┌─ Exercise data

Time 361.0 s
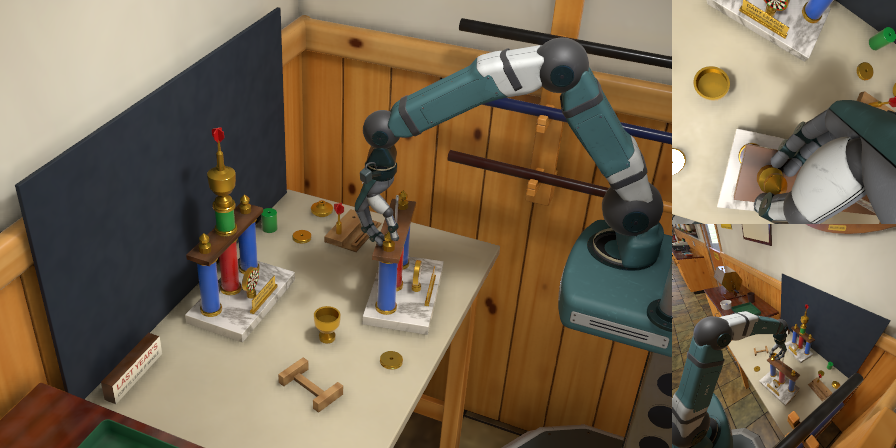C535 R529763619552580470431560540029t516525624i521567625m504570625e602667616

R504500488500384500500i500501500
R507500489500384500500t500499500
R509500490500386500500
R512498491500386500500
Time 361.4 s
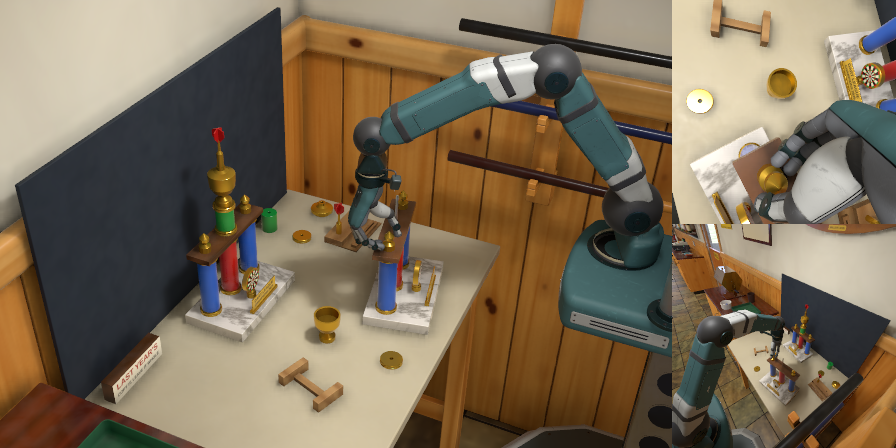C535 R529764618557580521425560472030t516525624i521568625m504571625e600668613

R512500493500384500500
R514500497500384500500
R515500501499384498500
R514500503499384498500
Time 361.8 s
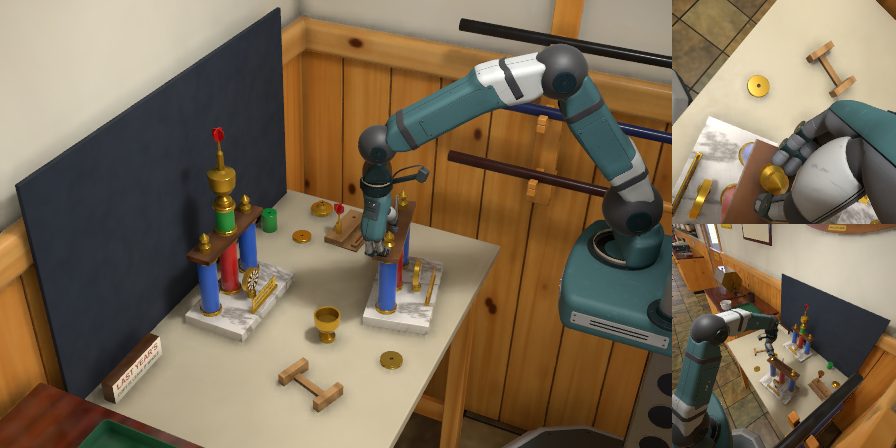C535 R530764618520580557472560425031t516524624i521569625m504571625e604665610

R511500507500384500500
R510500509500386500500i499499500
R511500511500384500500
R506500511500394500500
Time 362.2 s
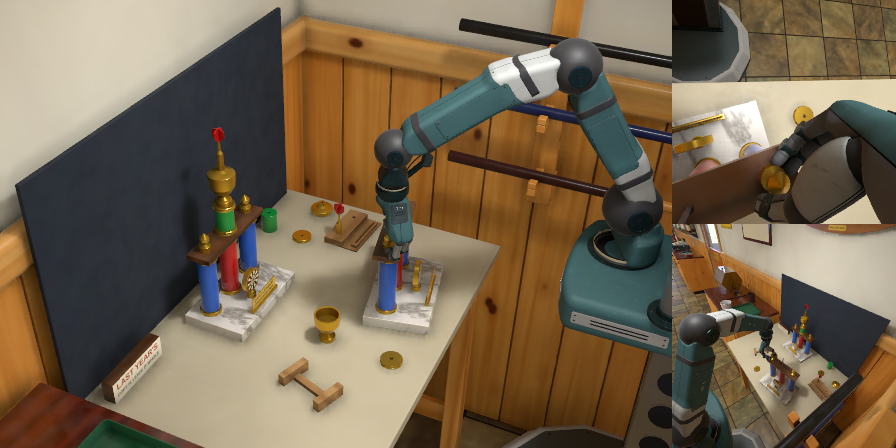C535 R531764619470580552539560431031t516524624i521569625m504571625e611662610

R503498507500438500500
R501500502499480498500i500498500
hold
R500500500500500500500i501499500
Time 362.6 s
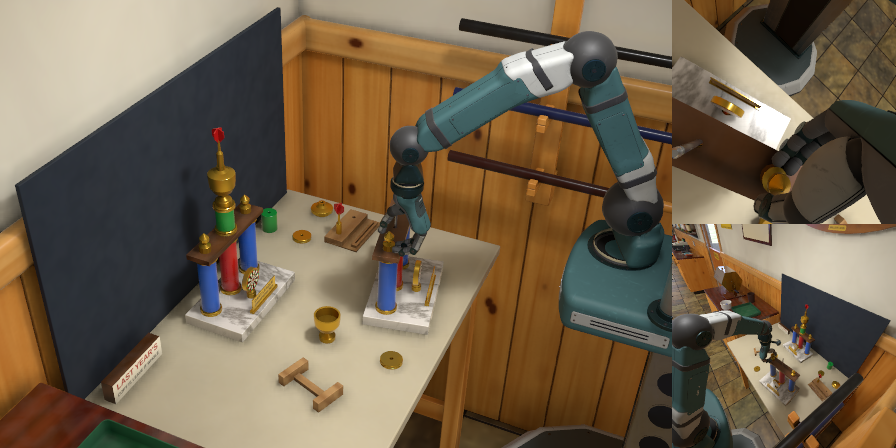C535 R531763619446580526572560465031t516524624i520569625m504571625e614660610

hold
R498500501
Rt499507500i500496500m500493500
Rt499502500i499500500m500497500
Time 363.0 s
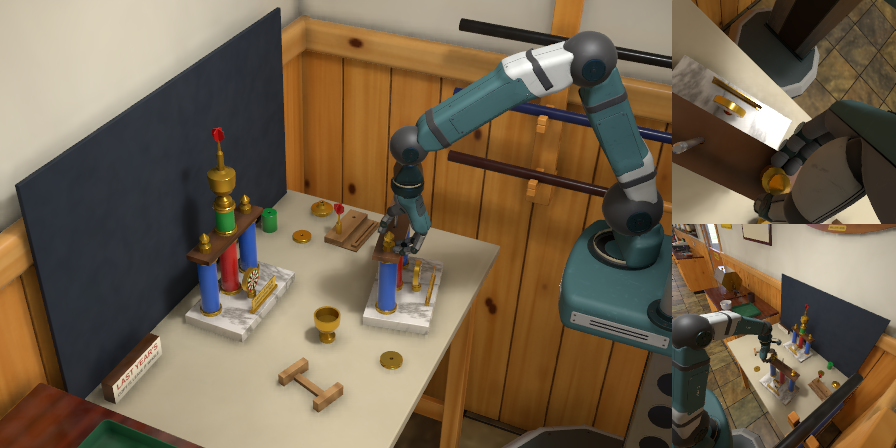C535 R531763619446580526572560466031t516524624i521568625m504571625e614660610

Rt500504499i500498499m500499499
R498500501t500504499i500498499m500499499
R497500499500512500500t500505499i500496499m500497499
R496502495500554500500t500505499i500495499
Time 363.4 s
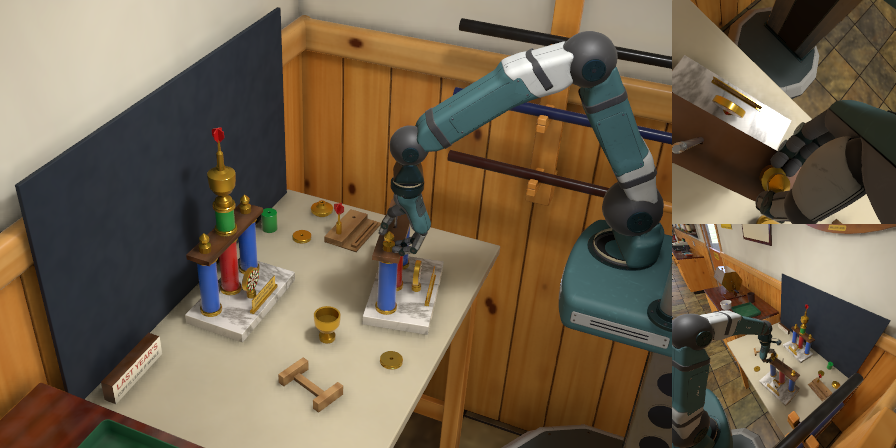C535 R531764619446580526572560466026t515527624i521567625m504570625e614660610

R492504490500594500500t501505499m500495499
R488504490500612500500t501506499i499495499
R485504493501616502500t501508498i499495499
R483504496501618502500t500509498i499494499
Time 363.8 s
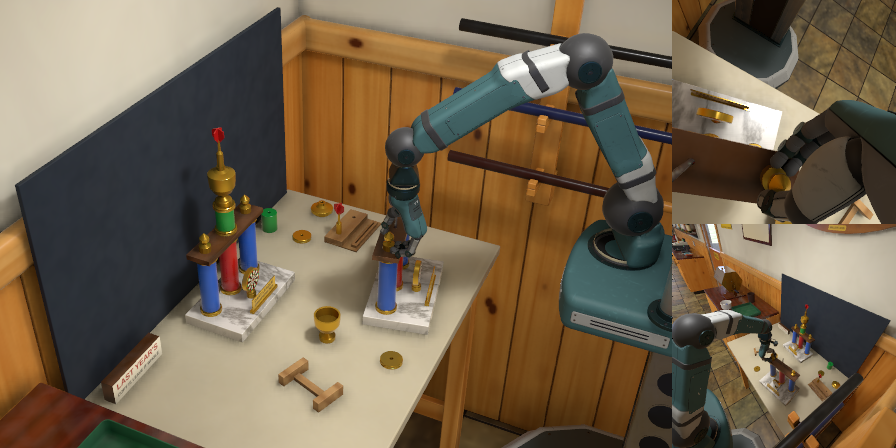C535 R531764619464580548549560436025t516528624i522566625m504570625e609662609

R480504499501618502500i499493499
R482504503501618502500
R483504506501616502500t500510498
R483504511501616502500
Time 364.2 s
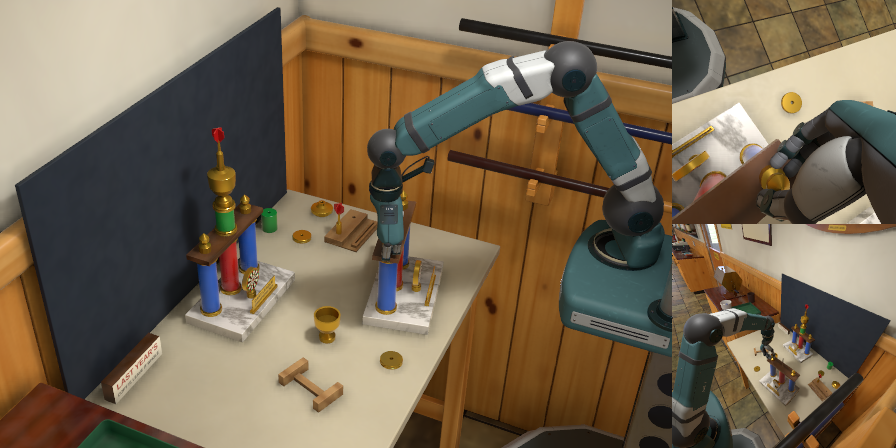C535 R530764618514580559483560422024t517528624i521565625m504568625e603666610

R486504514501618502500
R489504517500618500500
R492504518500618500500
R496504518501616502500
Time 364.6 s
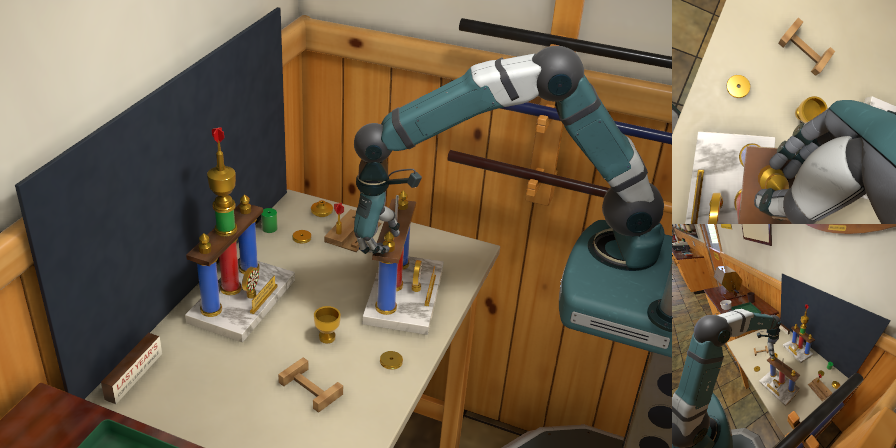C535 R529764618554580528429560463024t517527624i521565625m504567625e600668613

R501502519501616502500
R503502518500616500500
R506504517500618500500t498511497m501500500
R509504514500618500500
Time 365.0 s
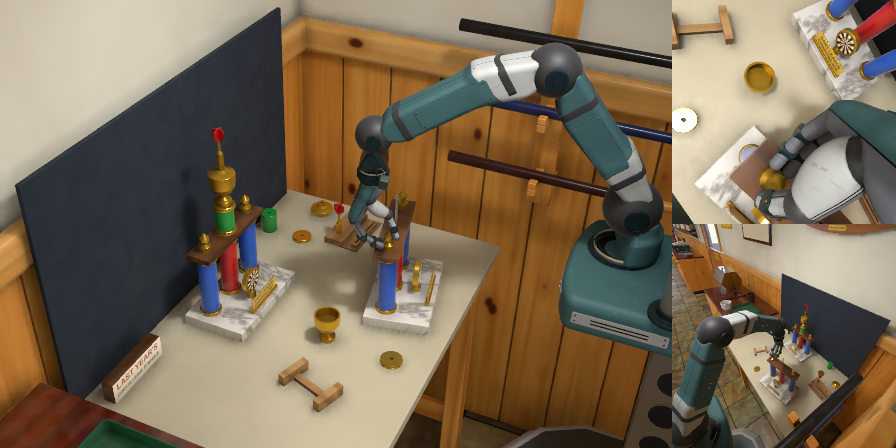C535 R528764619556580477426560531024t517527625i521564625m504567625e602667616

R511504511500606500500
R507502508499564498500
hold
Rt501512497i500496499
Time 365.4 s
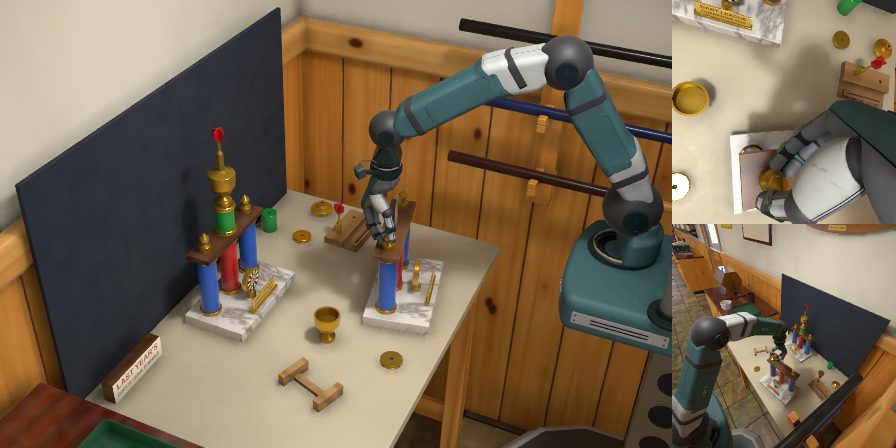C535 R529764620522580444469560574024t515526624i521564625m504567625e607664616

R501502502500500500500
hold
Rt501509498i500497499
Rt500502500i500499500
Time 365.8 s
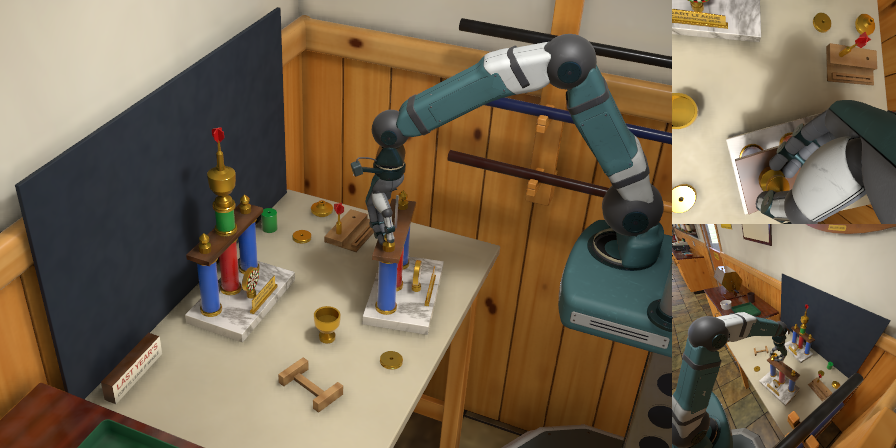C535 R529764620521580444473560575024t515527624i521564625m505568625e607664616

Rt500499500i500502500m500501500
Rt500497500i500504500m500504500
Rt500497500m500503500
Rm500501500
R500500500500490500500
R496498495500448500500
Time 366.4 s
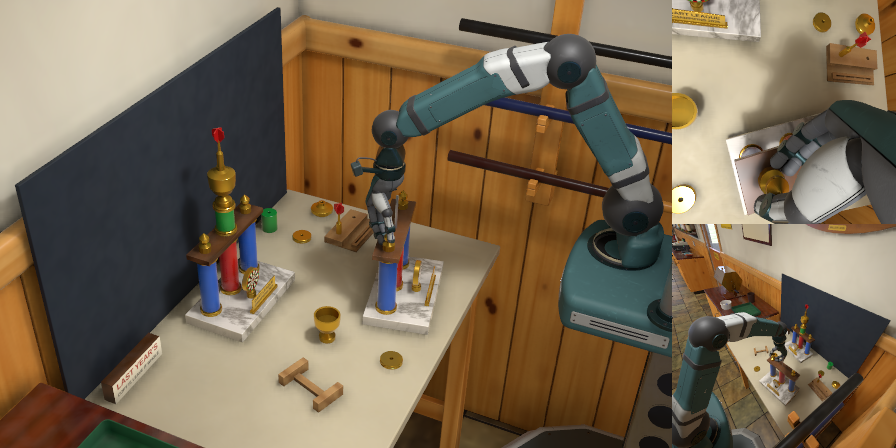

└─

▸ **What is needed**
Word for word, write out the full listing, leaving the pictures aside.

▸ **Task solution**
Time 361.0 s
C535 R529763619552580470431560540029t516525624i521567625m504570625e602667616

R504500488500384500500i500501500
R507500489500384500500t500499500
R509500490500386500500
R512498491500386500500
Time 361.4 s
C535 R529764618557580521425560472030t516525624i521568625m504571625e600668613

R512500493500384500500
R514500497500384500500
R515500501499384498500
R514500503499384498500
Time 361.8 s
C535 R530764618520580557472560425031t516524624i521569625m504571625e604665610

R511500507500384500500
R510500509500386500500i499499500
R511500511500384500500
R506500511500394500500
Time 362.2 s
C535 R531764619470580552539560431031t516524624i521569625m504571625e611662610

R503498507500438500500
R501500502499480498500i500498500
hold
R500500500500500500500i501499500
Time 362.6 s
C535 R531763619446580526572560465031t516524624i520569625m504571625e614660610

hold
R498500501
Rt499507500i500496500m500493500
Rt499502500i499500500m500497500
Time 363.0 s
C535 R531763619446580526572560466031t516524624i521568625m504571625e614660610

Rt500504499i500498499m500499499
R498500501t500504499i500498499m500499499
R497500499500512500500t500505499i500496499m500497499
R496502495500554500500t500505499i500495499
Time 363.4 s
C535 R531764619446580526572560466026t515527624i521567625m504570625e614660610

R492504490500594500500t501505499m500495499
R488504490500612500500t501506499i499495499
R485504493501616502500t501508498i499495499
R483504496501618502500t500509498i499494499
Time 363.8 s
C535 R531764619464580548549560436025t516528624i522566625m504570625e609662609

R480504499501618502500i499493499
R482504503501618502500
R483504506501616502500t500510498
R483504511501616502500
Time 364.2 s
C535 R530764618514580559483560422024t517528624i521565625m504568625e603666610

R486504514501618502500
R489504517500618500500
R492504518500618500500
R496504518501616502500
Time 364.6 s
C535 R529764618554580528429560463024t517527624i521565625m504567625e600668613

R501502519501616502500
R503502518500616500500
R506504517500618500500t498511497m501500500
R509504514500618500500
Time 365.0 s
C535 R528764619556580477426560531024t517527625i521564625m504567625e602667616

R511504511500606500500
R507502508499564498500
hold
Rt501512497i500496499
Time 365.4 s
C535 R529764620522580444469560574024t515526624i521564625m504567625e607664616

R501502502500500500500
hold
Rt501509498i500497499
Rt500502500i500499500
Time 365.8 s
C535 R529764620521580444473560575024t515527624i521564625m505568625e607664616

Rt500499500i500502500m500501500
Rt500497500i500504500m500504500
Rt500497500m500503500
Rm500501500
R500500500500490500500
R496498495500448500500
Time 366.4 s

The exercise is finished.